Leo has something else going on!

Good morning MIA!

Beautiful

June 10th, 2013
10:36 am

disco… my so called best friend called to tell me that he got married. for a minute i hated her for that. heffa!

i called and left him a vm telling him congrats, and i meant it with all my heart. it made me feel better and i moved on and dated a phine man named Donte’ in atl. yea, i messed that relationship up real good. wish i had Raqi as a friend during that time to give advice. we would be living happy ever after today

Exiled

June 10th, 2013
10:37 am

Bluzgirl

June 10th, 2013
10:38 am

Hi Beautiful!!!!! Thank you!!!!

Button

June 10th, 2013
10:40 am

Beautiful – yay! we dodged that bullet!

Leggs – yes ultimatums work for some but not for others. I’m all for ultimatums, telling a person either we do this or I’m out. There’s nothing wrong with that, hey it’s your life too. I have a co worker who used an ulitmatum, it worked for her. She got married.

disco

June 10th, 2013
10:41 am

beautiful – I don’t know what it is about menfolk that let them get married and then you have to hear it on the streets. lol. in general they don’t have to tell you. I get that. in my case, I’m talking about guys that I’m still cool with today. was cool with at the time they got married. am cool with now that those marriages didn’t work out. those jokers just weren’t going to tell me. one guy told me he had kids but didn’t tell me he’d married their momma. I didn’t find out until she went through his phone and called me at 4am. men…

MissMoni

June 10th, 2013
10:41 am

” I refuse to be with a man who is a jerk.”

-Beautiful DITTO!!!

SlimNu

June 10th, 2013
10:44 am

no one likes being strung along on a pretense of marriage down the road. AMEN!

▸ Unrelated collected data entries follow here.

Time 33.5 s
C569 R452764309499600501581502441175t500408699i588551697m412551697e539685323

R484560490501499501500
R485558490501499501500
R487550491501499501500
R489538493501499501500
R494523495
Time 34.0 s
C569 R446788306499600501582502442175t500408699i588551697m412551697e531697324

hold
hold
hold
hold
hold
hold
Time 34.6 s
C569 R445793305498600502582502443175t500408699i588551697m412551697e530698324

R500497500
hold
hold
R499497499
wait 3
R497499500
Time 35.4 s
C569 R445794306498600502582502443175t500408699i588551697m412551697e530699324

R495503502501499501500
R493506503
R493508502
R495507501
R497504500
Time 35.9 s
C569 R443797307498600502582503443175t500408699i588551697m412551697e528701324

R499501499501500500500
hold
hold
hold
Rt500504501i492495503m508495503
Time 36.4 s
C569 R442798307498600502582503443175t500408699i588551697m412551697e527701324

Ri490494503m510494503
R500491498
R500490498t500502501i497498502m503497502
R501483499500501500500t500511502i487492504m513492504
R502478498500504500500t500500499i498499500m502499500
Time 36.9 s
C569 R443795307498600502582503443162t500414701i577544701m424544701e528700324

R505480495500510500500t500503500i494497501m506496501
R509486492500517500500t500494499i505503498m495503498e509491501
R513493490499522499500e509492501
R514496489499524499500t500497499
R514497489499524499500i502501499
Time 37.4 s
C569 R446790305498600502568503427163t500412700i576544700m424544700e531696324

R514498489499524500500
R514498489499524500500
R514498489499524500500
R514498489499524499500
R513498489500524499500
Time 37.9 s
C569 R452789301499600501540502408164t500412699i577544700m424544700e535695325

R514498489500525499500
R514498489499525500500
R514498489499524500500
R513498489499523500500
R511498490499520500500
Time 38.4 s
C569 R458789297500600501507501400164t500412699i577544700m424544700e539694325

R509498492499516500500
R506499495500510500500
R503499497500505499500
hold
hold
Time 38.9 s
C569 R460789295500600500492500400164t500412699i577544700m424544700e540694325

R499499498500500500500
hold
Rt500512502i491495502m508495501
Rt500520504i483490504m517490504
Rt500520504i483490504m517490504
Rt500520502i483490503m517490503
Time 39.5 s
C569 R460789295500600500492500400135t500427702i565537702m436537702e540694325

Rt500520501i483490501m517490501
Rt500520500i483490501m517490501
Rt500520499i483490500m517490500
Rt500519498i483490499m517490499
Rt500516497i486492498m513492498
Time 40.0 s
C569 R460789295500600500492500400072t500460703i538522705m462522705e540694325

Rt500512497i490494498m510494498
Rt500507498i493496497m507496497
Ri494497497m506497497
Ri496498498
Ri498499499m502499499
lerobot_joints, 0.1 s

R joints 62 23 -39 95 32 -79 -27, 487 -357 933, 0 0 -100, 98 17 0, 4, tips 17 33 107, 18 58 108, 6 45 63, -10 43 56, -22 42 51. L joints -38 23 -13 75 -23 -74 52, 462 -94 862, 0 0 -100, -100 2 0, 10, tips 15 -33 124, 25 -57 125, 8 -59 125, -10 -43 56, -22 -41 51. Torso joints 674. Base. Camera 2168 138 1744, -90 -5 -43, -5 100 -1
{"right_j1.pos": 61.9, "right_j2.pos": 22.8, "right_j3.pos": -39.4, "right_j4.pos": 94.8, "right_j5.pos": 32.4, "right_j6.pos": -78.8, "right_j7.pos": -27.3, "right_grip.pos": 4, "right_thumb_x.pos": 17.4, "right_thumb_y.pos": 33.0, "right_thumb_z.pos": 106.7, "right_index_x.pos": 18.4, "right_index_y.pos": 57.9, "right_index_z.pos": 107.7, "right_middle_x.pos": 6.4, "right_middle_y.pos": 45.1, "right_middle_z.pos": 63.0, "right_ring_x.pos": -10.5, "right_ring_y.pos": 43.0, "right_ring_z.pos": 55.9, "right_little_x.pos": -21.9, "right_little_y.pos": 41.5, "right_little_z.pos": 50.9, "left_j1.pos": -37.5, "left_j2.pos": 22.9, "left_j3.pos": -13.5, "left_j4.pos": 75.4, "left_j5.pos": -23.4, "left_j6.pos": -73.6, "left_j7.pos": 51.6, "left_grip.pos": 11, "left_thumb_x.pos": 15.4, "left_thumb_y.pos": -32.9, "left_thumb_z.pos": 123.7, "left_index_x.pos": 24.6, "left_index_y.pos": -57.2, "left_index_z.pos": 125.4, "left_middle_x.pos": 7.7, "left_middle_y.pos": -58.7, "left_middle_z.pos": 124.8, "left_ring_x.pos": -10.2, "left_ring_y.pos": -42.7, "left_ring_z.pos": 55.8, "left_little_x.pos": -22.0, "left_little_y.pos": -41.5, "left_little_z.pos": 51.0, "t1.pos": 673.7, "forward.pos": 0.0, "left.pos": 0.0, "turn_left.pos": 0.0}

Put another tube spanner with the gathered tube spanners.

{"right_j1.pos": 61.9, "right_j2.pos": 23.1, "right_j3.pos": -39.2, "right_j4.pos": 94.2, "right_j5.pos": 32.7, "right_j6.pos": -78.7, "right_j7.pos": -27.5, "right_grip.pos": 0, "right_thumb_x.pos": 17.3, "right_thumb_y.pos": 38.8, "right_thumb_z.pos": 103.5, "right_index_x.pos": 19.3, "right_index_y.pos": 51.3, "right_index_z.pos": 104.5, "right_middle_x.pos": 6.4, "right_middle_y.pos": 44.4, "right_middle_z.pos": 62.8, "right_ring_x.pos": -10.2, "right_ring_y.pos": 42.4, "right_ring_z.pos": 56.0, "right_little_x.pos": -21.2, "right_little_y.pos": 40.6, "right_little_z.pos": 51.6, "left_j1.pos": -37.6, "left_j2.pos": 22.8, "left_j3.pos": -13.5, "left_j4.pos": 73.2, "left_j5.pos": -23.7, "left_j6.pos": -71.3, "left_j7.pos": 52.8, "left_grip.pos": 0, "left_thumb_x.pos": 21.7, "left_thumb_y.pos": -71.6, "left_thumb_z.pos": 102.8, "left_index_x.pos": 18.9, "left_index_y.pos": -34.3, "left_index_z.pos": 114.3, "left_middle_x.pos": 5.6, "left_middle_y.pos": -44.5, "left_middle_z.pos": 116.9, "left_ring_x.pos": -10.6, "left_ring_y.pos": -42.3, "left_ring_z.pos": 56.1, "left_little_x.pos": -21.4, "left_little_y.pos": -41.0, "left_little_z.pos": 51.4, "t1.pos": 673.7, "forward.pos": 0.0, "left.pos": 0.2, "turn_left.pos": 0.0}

My cousin-in-law said she was living with my cousin and basically told him that she needed to get out on her own because she was looking for someone ready to settle down & she wanted to keep her options open. After she moved into her own spot and became less available he proposed 3 to 4 months later. lol

disco

June 10th, 2013
10:48 am

slim – my cousin’s now ex-wife pulled a no-puddy ultimatum. it worked. he married her. they had a good run and 3 kids but ultimately divorced when she declared that it felt like her husband was cheating on his girlfriend to spend time with her. lol. ironically, his second wife divorced him because she felt like she was living in the shadow of the first wife.

Button

June 10th, 2013
10:49 am

Maybe in Leo’s mind he thought that the ex will never find anyone bettet than him so he just knew she wasn’t going anywhere. Some ppl actually think that way.